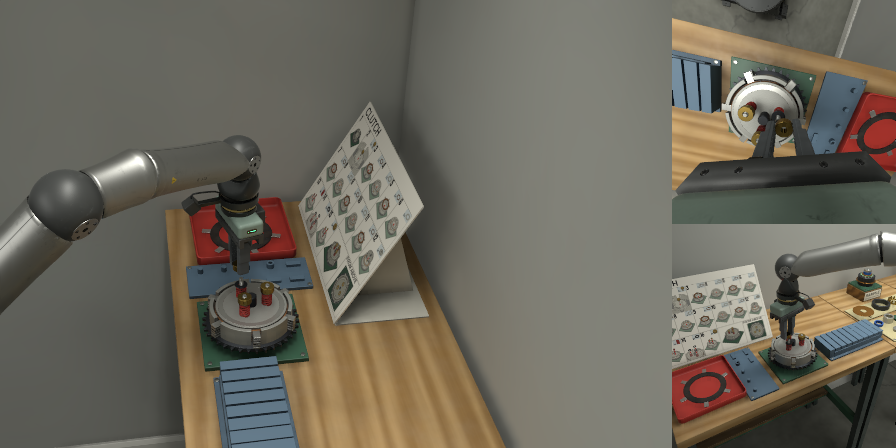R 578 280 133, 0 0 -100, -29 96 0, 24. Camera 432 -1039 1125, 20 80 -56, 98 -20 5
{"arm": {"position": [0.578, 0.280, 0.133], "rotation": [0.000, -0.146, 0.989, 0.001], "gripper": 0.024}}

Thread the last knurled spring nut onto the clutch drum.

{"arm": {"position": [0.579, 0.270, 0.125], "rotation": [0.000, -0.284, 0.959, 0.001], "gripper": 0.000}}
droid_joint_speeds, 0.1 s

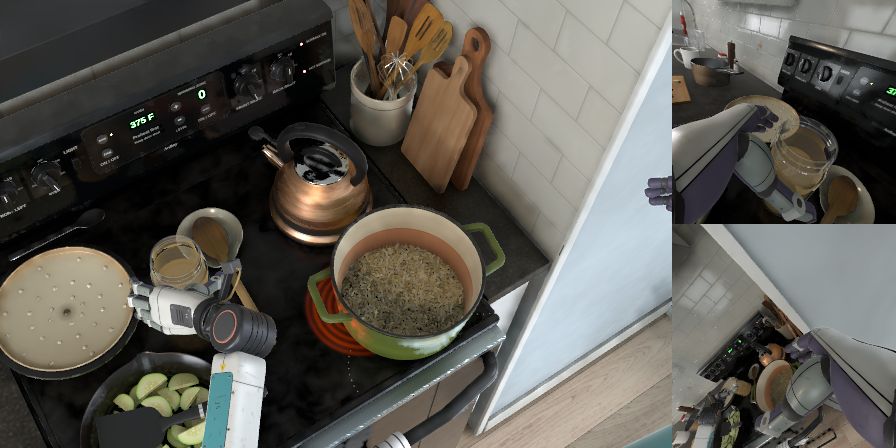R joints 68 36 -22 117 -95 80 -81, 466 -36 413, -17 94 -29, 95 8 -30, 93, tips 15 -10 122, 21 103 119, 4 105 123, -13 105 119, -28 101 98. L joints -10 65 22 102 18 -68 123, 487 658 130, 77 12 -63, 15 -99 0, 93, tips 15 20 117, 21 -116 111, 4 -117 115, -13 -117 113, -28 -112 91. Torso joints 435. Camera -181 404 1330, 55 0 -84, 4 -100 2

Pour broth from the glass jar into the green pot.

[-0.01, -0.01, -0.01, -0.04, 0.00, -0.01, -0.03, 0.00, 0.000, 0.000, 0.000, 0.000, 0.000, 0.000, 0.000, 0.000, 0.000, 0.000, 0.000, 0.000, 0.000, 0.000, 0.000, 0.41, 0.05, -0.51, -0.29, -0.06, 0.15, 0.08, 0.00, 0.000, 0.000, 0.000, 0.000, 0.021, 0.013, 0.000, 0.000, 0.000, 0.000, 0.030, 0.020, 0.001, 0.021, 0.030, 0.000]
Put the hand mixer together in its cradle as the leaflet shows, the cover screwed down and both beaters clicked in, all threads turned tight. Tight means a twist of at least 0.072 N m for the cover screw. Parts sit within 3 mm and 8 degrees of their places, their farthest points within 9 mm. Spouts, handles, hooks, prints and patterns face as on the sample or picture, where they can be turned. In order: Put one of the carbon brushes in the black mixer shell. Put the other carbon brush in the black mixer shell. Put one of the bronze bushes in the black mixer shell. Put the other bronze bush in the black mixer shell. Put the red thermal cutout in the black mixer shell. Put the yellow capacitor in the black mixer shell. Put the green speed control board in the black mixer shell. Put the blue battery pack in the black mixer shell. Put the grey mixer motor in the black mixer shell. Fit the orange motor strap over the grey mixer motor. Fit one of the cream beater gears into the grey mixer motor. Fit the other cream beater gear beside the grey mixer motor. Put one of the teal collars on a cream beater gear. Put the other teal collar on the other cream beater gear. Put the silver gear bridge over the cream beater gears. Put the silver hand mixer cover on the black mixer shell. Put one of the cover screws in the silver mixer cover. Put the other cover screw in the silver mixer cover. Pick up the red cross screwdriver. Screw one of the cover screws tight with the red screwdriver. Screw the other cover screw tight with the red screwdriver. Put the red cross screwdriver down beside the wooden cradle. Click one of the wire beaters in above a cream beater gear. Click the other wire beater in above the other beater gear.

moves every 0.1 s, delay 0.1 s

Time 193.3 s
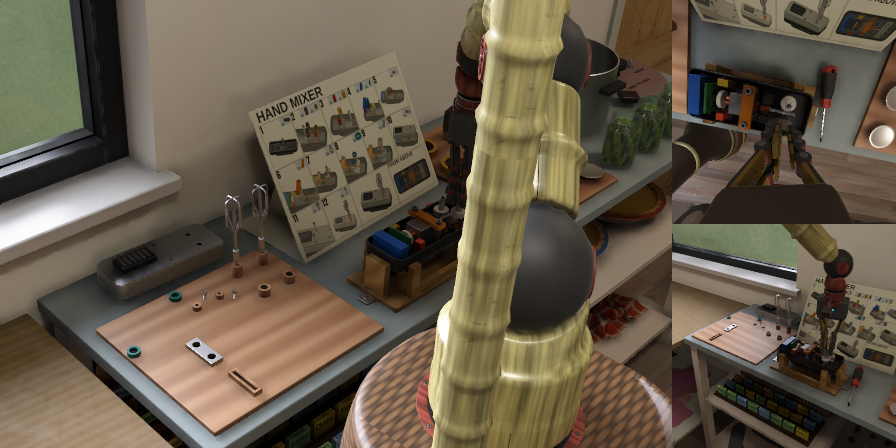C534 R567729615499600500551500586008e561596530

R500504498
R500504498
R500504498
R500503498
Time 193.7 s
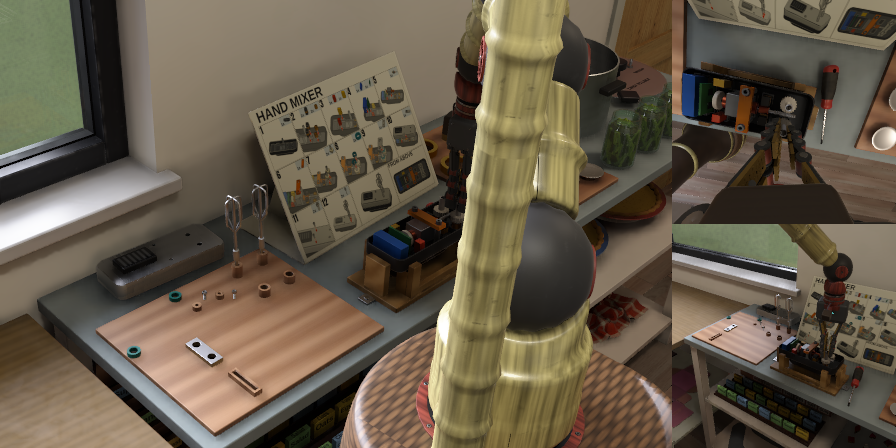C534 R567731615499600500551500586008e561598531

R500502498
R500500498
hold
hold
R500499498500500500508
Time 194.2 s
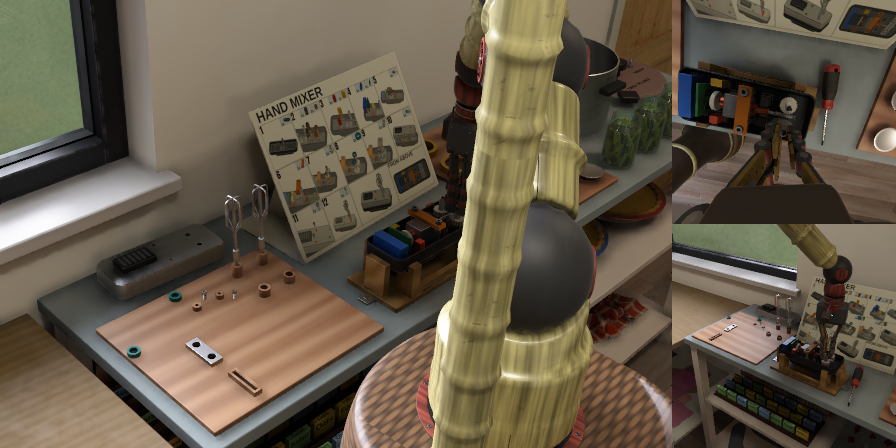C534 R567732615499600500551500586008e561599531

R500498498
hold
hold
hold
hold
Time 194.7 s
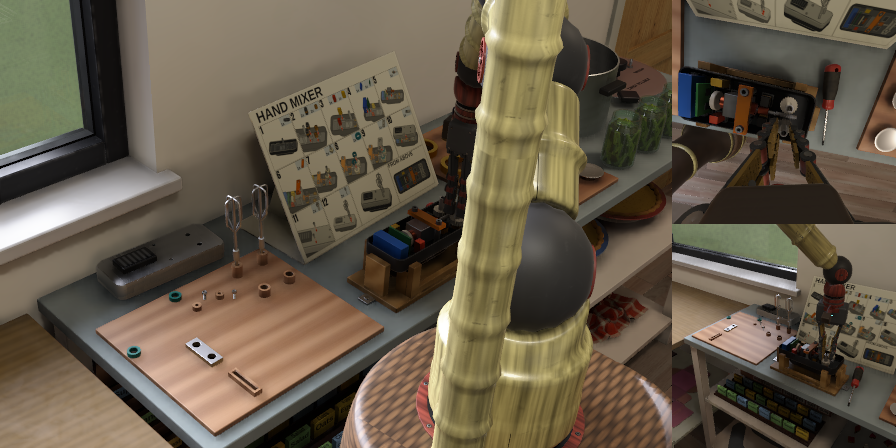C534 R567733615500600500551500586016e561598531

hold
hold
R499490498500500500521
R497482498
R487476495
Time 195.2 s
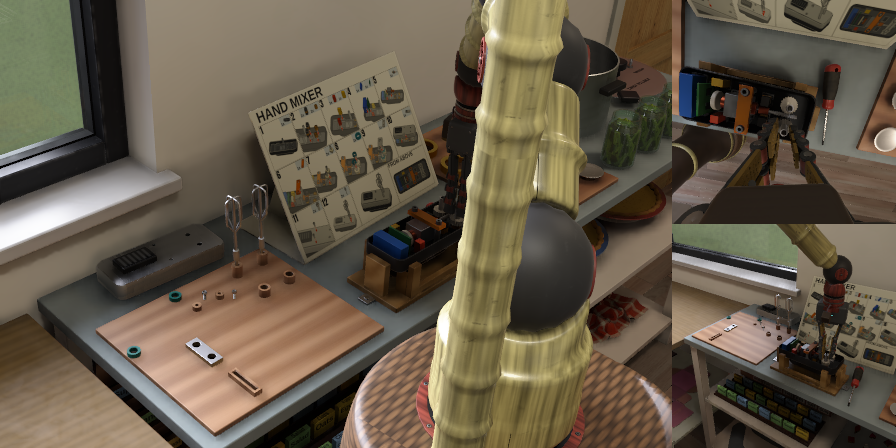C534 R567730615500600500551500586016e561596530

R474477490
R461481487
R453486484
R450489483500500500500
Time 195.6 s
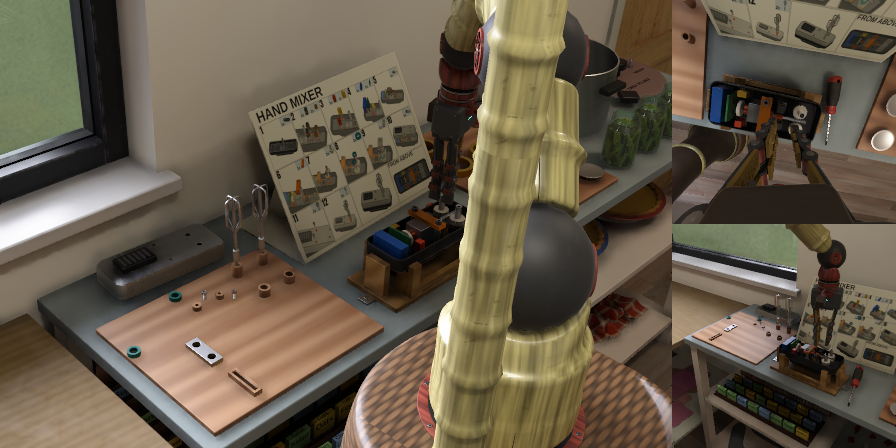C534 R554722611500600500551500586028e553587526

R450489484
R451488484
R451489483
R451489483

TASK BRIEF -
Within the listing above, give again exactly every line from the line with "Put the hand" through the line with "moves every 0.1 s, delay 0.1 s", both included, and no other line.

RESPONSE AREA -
Put the hand mixer together in its cradle as the leaflet shows, the cover screwed down and both beaters clicked in, all threads turned tight. Tight means a twist of at least 0.072 N m for the cover screw. Parts sit within 3 mm and 8 degrees of their places, their farthest points within 9 mm. Spouts, handles, hooks, prints and patterns face as on the sample or picture, where they can be turned. In order: Put one of the carbon brushes in the black mixer shell. Put the other carbon brush in the black mixer shell. Put one of the bronze bushes in the black mixer shell. Put the other bronze bush in the black mixer shell. Put the red thermal cutout in the black mixer shell. Put the yellow capacitor in the black mixer shell. Put the green speed control board in the black mixer shell. Put the blue battery pack in the black mixer shell. Put the grey mixer motor in the black mixer shell. Fit the orange motor strap over the grey mixer motor. Fit one of the cream beater gears into the grey mixer motor. Fit the other cream beater gear beside the grey mixer motor. Put one of the teal collars on a cream beater gear. Put the other teal collar on the other cream beater gear. Put the silver gear bridge over the cream beater gears. Put the silver hand mixer cover on the black mixer shell. Put one of the cover screws in the silver mixer cover. Put the other cover screw in the silver mixer cover. Pick up the red cross screwdriver. Screw one of the cover screws tight with the red screwdriver. Screw the other cover screw tight with the red screwdriver. Put the red cross screwdriver down beside the wooden cradle. Click one of the wire beaters in above a cream beater gear. Click the other wire beater in above the other beater gear.

moves every 0.1 s, delay 0.1 s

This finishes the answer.